With the announcement last week that children ages five to eleven are now eligible to be vaccinated against COVID-19, many workers are anxious about what changes their organizations may make in 2022. In some organizations, people were complaining about change fatigue before the pandemic. Now, adaptability and resilience have become a required skillset for all of us. In this next-phase of the pandemic, how can we learn from the increased humanity we’ve all shared to continue to be more thoughtful and less reactive when it comes to organizational change?
Dr. Michelle Somerday, founder and CEO of Neo-Strategic, a leadership development and executive coaching firm, suggests that “now is the time for leaders to summon even more energy to help guide their teams and organizations out of the pandemic – a transition that may be as tough as any over the past 18 months.” While some people may feel a sense of relief with more re-opening, leaders must recognize that others will need time, space, and support, as this too is a period of change. That means, leaders, that now is the time to elevate your organization despite the challenges; not a time to celebrate surviving the storm.
5-Stages of Organizational Change
Good news: The pandemic has been a great training ground for just that. As an executive coach, Dr. Somerday works with leaders to help them improve their own self-awareness, resilience and ability to adapt to new situations. Coaching executives through the pandemic has given her the ability to help her clients with their individual personal development as they drive their organizations through the changes imposed by the pandemic and the opportunities they have sought as a result. In many ways, facilitating change is her business.

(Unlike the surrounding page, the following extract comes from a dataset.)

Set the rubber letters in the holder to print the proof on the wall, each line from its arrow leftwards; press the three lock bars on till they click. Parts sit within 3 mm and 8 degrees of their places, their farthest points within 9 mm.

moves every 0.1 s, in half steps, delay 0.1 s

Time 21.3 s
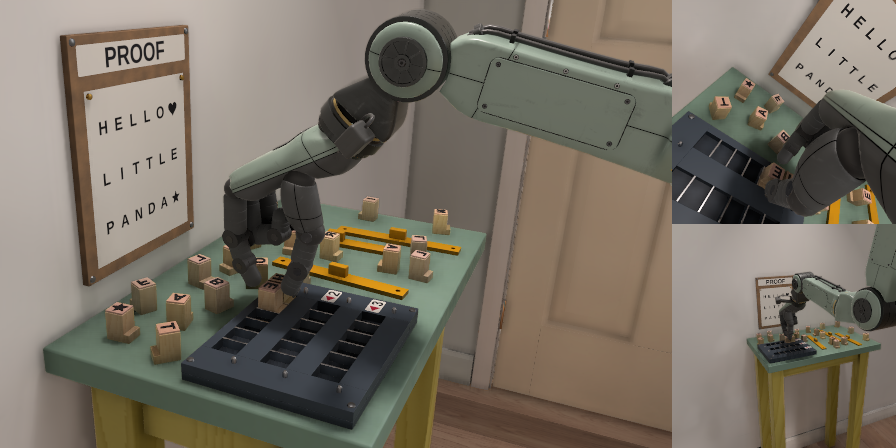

In Dr. Somerday’s experience, there are five stags that she has seen her clients move through when they are faced with change. Understanding these might just help you transition your team or organization to a new “post-pandemic normal” more smoothly and effectively.
Stage One: Clarity and Transparency
The first step is to understand the problem: gain greater clarity on what is known, and seek greater transparency into the unknown. Asking questions instead of starting with solutions allows leaders to assess the current challenge before addressing it. Slowing down to collect information before reacting is strategic: it allows you to re-frame the problem and develop an appropriate set of expectations that can be communicated to the organization.
Stage Two: Empathy and Awareness
The next step is to widen the aperture on what you think you know. Empathy and awareness aren’t nice to haves, they are the keys to connection and innovation. Once the challenge has been framed, it’s important that leaders check their blind spots so that the path forward is inclusive and comprehensive. Understanding the needs and perspectives of others can both define the solution and help lower resistance to proactive changes.
Stage Three: Collective Resilience
The hard work begins once the foundation is laid. Collective resilience is about moving outside of our own needs and focusing on helping others become resilient as well. In the case of the pandemic, that may mean collectively grieving the loss of elastic-waist pajama pants as you return to the office in business attire. It might also mean more flexible work arrangements and open discussions about autonomy and empowerment on an ongoing basis.
Stage Four: Agency and Acceptance
As we build up our resilience, we become better able to use that autonomy and empowerment to have agency in how we respond. According to Dr. James Moore, distinguished professor of Psychology at the University of London, agency is the feeling we have of being in control, of being in the driver’s seat. In resilient and adaptive organizations, leaders create environments where all employees have the ability to adapt to change because they are able to accept new realities and grab the wheel; they aren’t waiting in the back seat for instructions from their managers. Once an individual has that sense of agency, adaptation becomes the new normal.
Stage Five: Ongoing Adaptation
Adaptation is the future of work. We simply don’t know what jobs and roles will be replaced and what new skills will be needed as technology continues to facilitate the evolution away from routine tasks and thinking. How many jobs that were common in the last century have since been replaced by machines or simple lines of code? What jobs are needed today that didn’t exist a decade or more ago? How are our people prepared to step into those roles? Stage five is all about leading forward: motivating individuals to embrace their capabilities and take initiative; helping them grow and learn; and giving them the space they need to balance work with the other things that matter to them in their lives.
Change is Leadership
The pandemic will have global implications for some time, as evidenced by the impact on the global supply chain. That’s even more reason why now is the time to double down on helping your organization continue to adapt. Leaders who teach their organizations how to have a degree of agency will have more effective organizations that are better able to adapt to the unforeseen challenges of the future. Being mindful of these five stages of organizational change might just help you guide your teams and organizations a little more smoothly.